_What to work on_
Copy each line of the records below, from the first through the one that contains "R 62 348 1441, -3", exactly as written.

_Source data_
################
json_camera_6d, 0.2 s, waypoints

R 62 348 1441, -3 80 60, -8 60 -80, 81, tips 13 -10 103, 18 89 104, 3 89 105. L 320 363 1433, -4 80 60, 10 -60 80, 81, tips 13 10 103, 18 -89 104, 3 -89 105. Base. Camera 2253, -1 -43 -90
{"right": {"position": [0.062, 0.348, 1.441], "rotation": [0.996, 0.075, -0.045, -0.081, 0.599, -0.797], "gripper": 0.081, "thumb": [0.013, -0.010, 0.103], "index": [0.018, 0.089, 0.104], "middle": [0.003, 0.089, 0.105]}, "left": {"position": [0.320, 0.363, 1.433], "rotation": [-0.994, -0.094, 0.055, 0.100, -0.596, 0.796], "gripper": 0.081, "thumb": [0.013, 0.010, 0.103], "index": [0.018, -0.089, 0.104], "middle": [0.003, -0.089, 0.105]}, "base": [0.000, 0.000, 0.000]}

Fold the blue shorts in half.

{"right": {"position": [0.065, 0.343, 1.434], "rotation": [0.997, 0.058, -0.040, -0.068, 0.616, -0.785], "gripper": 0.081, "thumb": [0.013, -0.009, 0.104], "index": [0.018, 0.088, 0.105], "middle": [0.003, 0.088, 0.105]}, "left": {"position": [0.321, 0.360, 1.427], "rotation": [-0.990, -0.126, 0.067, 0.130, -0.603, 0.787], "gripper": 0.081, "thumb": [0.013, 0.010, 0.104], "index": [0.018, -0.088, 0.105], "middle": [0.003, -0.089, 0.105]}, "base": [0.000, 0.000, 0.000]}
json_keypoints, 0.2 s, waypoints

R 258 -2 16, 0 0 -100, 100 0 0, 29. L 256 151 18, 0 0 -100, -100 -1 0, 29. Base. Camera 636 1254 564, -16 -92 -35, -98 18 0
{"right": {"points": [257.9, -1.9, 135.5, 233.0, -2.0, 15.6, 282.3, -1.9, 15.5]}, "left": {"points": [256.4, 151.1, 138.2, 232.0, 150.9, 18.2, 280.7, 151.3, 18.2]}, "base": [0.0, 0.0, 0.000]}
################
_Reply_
json_camera_6d, 0.2 s, waypoints

R 62 348 1441, -3 80 60, -8 60 -80, 81, tips 13 -10 103, 18 89 104, 3 89 105. L 320 363 1433, -4 80 60, 10 -60 80, 81, tips 13 10 103, 18 -89 104, 3 -89 105. Base. Camera 2253, -1 -43 -90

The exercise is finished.